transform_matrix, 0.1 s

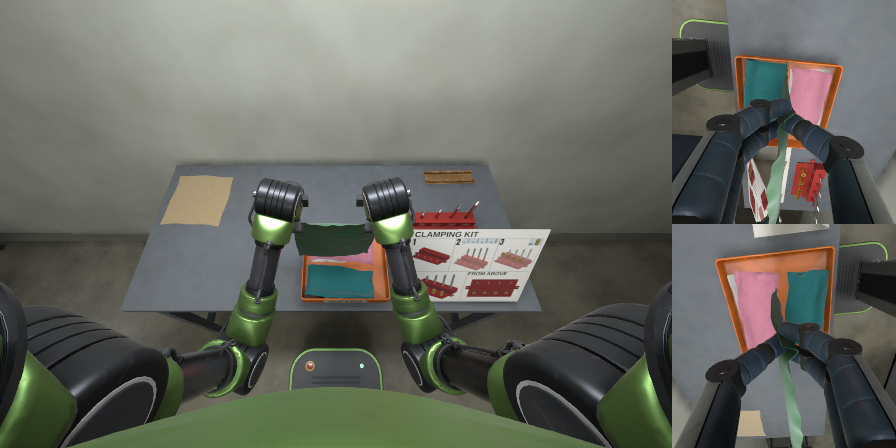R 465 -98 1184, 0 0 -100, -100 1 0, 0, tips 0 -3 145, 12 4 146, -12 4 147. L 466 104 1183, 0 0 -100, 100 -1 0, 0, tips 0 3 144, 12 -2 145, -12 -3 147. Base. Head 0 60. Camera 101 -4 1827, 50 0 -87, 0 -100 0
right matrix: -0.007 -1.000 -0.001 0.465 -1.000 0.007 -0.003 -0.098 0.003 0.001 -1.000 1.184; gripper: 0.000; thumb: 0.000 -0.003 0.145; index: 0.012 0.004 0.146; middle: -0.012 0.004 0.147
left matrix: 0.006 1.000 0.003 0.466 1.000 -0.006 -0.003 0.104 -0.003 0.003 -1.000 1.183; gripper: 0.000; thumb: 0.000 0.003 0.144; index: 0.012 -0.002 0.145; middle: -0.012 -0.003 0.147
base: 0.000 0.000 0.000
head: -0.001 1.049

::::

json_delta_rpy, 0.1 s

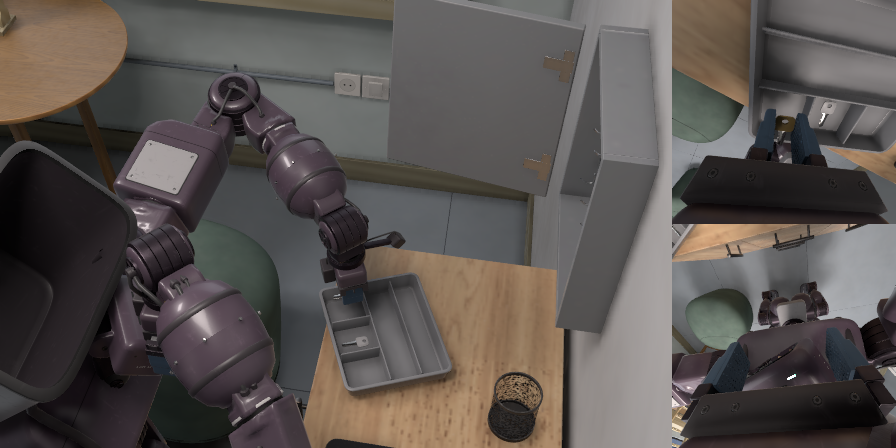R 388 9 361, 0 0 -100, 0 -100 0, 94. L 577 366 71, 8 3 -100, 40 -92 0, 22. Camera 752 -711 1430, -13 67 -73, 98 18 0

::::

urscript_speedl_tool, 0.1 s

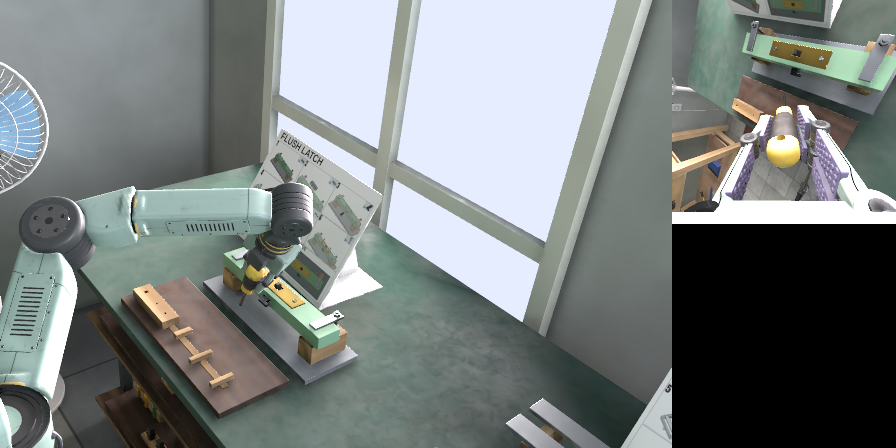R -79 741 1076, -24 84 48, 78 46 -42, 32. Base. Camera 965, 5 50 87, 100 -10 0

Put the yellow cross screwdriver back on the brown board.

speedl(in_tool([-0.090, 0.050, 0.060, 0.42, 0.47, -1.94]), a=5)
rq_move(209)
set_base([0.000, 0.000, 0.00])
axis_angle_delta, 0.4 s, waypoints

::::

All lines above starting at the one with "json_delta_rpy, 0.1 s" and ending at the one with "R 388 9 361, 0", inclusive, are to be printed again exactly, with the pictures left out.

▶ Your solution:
json_delta_rpy, 0.1 s

R 388 9 361, 0 0 -100, 0 -100 0, 94. L 577 366 71, 8 3 -100, 40 -92 0, 22. Camera 752 -711 1430, -13 67 -73, 98 18 0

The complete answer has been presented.